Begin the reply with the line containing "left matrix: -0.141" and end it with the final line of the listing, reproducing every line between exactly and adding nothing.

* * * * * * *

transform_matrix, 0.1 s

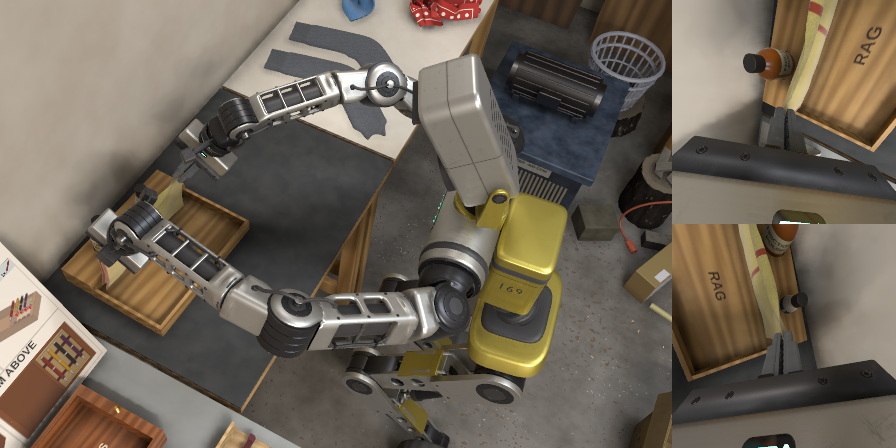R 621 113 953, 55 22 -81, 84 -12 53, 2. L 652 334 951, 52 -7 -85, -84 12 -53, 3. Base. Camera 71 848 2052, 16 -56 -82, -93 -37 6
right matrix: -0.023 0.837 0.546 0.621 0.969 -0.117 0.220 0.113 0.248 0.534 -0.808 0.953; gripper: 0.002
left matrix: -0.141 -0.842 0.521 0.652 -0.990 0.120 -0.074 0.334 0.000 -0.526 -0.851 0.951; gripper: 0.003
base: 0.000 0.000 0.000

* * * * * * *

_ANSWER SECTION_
left matrix: -0.141 -0.842 0.521 0.652 -0.990 0.120 -0.074 0.334 0.000 -0.526 -0.851 0.951; gripper: 0.003
base: 0.000 0.000 0.000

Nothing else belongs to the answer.